Город: мотивы и очертания




***

Сперва всегда появляется ветер. Он размахивает полами твоего пальто

(которое, кстати, прошлоапрельское, как и погода на улице, представляешь?),

он раскачивает идеально круглые и идеально тусклые плафоны люстр, раскачивает так, что ты каждый раз примеряешься:

упадет – не упадет,

примеряешься каждый раз, как в первый.

Пока не падает.

Потом - появляется свет и оказывается, что туннель не просто черный, не просто темный, оказывается там, в глубине, прячется

поворот.

Ты отходишь,

отступаешь,

отскакиваешь.

Хоть люстры и целы, тебе все равно страшно.

Некрасивой плиткой выложена специальная линия. Но даже за ней кажется, что ты слишком близко к надвигающемуся. Ты справляешься с собой, смотришь в светящиеся глаза.

Четыре секунды экзистенциальной гимнастики.

Твой страх ни на чем не основан, вдоль перрона проплывают окна, а ты выдыхаешь,

словно

задерживал

дыхание.

Бывают дни, когда поезд уже тебя ждет.

И тогда у тебя скверное настроение, будто лишился завтрака. Эти четыре секунды страха необходимы тебе, как другим необходимы кофе, апельсиновый сок и овсянка.

Если не читать книжку, если не смотреть сериал, если не слушать музыку, закрыв глаза, делая вид, что спишь, чтобы не уступать место женщине в порванных колготках, то нужно

смотреть вперед,

на соседние летящие вагоны. Они трясутся в полной темноте, мимо проносятся фонари-звезды, все гудит от напряжения, люди с серьезными лицами ждут и не смотрят друг на друга,

а тебе кажется, что это не поезд,

а

звездолет.

Увы, но каждый раз гнусавый голос возвращает тебя:

«Станция Тверская. Tverskaya station ».

Вперед пингвины, штурмуем эскалатор.

Я выбираю левый.

Где-то читал, что правый всегда более загружен.

Не верю.

Стеклянная дверь едва поддается – надеешься, что люди вокруг не замечают, как тебе тяжело.

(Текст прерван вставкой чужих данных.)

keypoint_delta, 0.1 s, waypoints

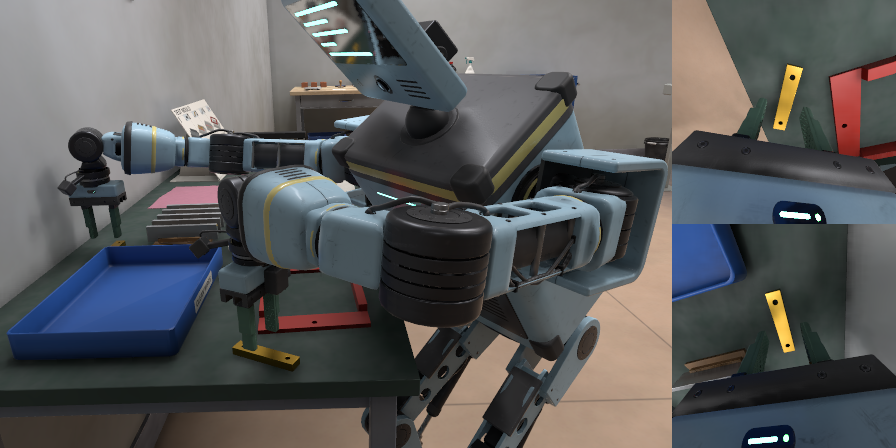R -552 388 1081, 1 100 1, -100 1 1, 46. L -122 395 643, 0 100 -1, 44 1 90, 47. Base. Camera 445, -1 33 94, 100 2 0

Идешь по переходу, половина которого мерцает серебряным ограждением. Тебя предупреждают, что вскоре здесь будет удобно и красиво. Поднимаешься по лестнице, скачешь, преодолевая по две ступеньки за раз, потому что уже вот оно –

небо.

А рядом большая красная буква –

М

 

 

***

В сквере.
Плавится бетон.
Мы сидим на столичной скамейке.
От жары
волнами идёт
полосатая черно-белая юбка.
А вокруг нас
Гитары. И все брынь-брынь-брынь.
Видно в Гнесинске
нынче
зачеты.
А шершавый пакет
С рыжей надписью. Мак.
Он пустой, но стремится сбежать.
Мы вдвоём
наискось
От фонтана сидим.
И смеёмся: бурят, осетин.
С неба сыплется пух
Одуванчика-солнца.
Он застрянет в курчавых кудрях.
И поёт позади
нас
парень-огонь
Он поёт: Владивосток!
Две
Тыщи!
И думаю я,
Что и так вот
пойдёт. Что и так вот
мне
хорошо.

 

***

Не знаю как долго, думаю, пару минут

Мы лежали в горчичной двухместной горке

Их, конечно, придумали, чтобы кататься вниз

Но ноги наши, увы, слишком длинны

И мы занимаем всю горку

 

Мы долго шагали, свернув

Не дойдя до посольства

Одной африканской страны

И мимо потертой таблички

«Тебя где сегодня нет?»

 

Не знаю, меня где-то нет?

 

Не знаю, когда отвлекла ты меня

Попросив рассказать что-нибудь

Я придумал – нелепое очень и не смешное

Ты молчала в ответ, или может кивнула

Не знаю

 

Так жарко – а с деревьев посыпался снег

Залепляя глаза

И чистое небо

 

Ты молчишь и на это, ты думаешь о себе

Мне – красиво.

 

***

Акварельно

Пониже забрало зонта

Жертвуя пятками и спиной.

 

Не жалко прическу

Но кеды

И может немного новые брюки.

 

Не страшно

Но громко гремит

И рокочет.

 

Асфальт зеркалит

Темное небо.

 

Капли на стеклах очков

И ресницах.

 

Люди толпятся под козырьками

Помытых домов.

 

Это июль?

 

 

***

На улице – как в душе, все вспотело, дышится тяжело, перед глазами волны.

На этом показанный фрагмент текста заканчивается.